It is another object of the present invention to provide a shoe in which the connection means between the upper and the sole is not visible during wear.

It is yet another object of the present invention to provide a shoe which has a connection between the upper and the sole that is secure and safe for the wearer.

It is yet a further object of the present invention to provide a shoe in which the connection between the upper and the sole is comfortable.

Finally, it is an object of the present invention to accomplish the foregoing objectives in a simple and cost effective manner.

SUMMARY OF THE DISCLOSURE

A shoe having interchangeable uppers and soles is described which includes a shoe upper and a shoe sole. The sole and upper are releasably connected about their peripheries and along an area which is not at their peripheries. The connection means is preferably flanged or winged extensions which extend into holes. The wings or flanges are forced through the holes and hold the sole and upper together. The extensions are preferably made from a flexible material such as rubber. The upper is preferably formed from a footbed, a support layer attached to the lower surface of the footbed, an overlayment attached to the lower surface of the support layer, an underlayment and a last which is attached at its lateral edges to the lower surface of the overlayment and the upper surface of the underlayment. The support layer, the overlayment and the underlayment are made from a pliable material with the support layer preferably mad from foam and the overlayment and underlayment preferably made from rubber. The sole is made from a durable material such as polyurethane, metal, wood, plastic or composite materials. In addition to connection means, the sole preferably includes at least one support area and a ridge surrounding the periphery of the shoe sole.

DESCRIPTION OF THE DRAWINGS

FIG. 1 is an exploded perspective view of a preferred embodiment of the present invention;

FIG. 2 is a perspective view of an upper of a preferred embodiment of the present invention; and

FIG. 3 is a perspective view of a sole of a preferred embodiment of the present invention.

ELEMENT LIST

  • 12 upper
  • 14 footbed
  • 16 support layer
  • 18 overlayment
  • 20 last
  • 22 underlayment
  • 24 male component
  • 26 female grid
  • 28 sole
  • 30 molded ridge
  • 32 reinforcement elements
DETAILED DESCRIPTION OF THE PREFERRED EMBODIMENT

The following detailed description is of the best presently contemplated modes of carrying out the invention. This description is not to be taken in a limiting sense, but is made merely for the purpose of illustrating general principles of embodiments of the invention.

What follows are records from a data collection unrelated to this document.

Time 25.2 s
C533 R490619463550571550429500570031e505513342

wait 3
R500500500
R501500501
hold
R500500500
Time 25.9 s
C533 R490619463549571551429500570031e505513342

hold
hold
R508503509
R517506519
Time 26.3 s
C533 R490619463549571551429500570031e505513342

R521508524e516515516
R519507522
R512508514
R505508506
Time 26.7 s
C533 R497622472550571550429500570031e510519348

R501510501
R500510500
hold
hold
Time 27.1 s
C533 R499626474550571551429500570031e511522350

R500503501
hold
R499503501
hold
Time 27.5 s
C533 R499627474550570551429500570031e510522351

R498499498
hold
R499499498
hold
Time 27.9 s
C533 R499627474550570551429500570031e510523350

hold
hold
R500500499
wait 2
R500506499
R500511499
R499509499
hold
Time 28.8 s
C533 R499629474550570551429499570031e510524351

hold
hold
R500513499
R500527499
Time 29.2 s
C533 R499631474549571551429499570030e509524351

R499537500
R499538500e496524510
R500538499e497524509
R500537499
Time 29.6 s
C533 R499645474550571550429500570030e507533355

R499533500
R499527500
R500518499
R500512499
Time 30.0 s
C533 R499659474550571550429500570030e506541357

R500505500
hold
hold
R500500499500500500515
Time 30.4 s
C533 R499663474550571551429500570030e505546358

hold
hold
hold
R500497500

In the preferred embodiment of the present invention, a shoe having interchangeable uppers and soles is described. First, a mold is selected for the sole that externally provides the height, shape, and heel design of the shoe, that internally and dorsally supports side-to-side and front to back integrity; and that houses a grid to support attachment of the upper. Second, an upper is selected that includes an external covering fused to a footbed that may or may not be contoured; fused to a thin piece of rubber overlayment which is fused to the last, and additionally creates a rubber male component, shaped and molded to fit securely into the sole grid.

A preferred embodiment of the interchangeable shoe is shown in the accompanying figures. FIG. 1 shows the preferred embodiment of the present invention. The topmost layer of the upper 12 is a footbed 14, an external covering of natural or manmade material onto which the sole of the foot rests. It is typically about {fraction (1/32)} of an inch thick. It is layered and fused to a support layer 16, preferably made from foam or other pliable material, that is often contoured for arch or heel support and comfort. The thickness of this support layer 16 preferably varies from {fraction (1/16)} to ⅛ inch thick. A thin, {fraction (1/16)} inch overlayment 18, preferably made of rubber, provides a flexible surface beneath the foam layer 16 and the upper surface to which the last 20 is fused by heat or other appropriate bonding process. This is followed by an underlayment 22 which is preferably a one-piece molded construction made from rubber. Its upper surface provides the second and lower surface for fusion of the last 20. Its lower surface creates a plurality of rubber male components 24 that are compatible with and fit into the female grid 26 of the sole 28. This rubber underlayment is approximately ⅓ inch thick and its male components 24 with wings or flanges fit flexibly through and extend under the base of the female grid 26 and hold the upper 12 in place, with effectively a rubber stitch. These components, the footbed 14, support layer 16, overlayment 18, last 20 and underlayment 22, are fused or bonded together to create the whole of the upper 12 shoe.

Attachment of the last 20, at the point of the arch requires particular attention due to the upward pressure at the arch during walking—especially in a sandal when the arch of the foot pushes against the last 20. The preferred method is to provide additional reinforcement at this area without creating a bulky seam that might cause discomfort. This is provided using two-layer construction with pliable layer 18 above and underlayment 22 below, both layers preferably being made from rubber, and fuse the last 20 between them using compression bonding with an adhesive. This bonding operation can be performed simultaneously with other needed bonding operations that result in the upper 12. Bonding would involve an elevated temperature which is dependent on the adhesive being used and allows the rubber and last material to undergo cure, drying and melt flow. Bonding also augments toughness of the material and decreases the tendency of material to stretch at the point of arch stress.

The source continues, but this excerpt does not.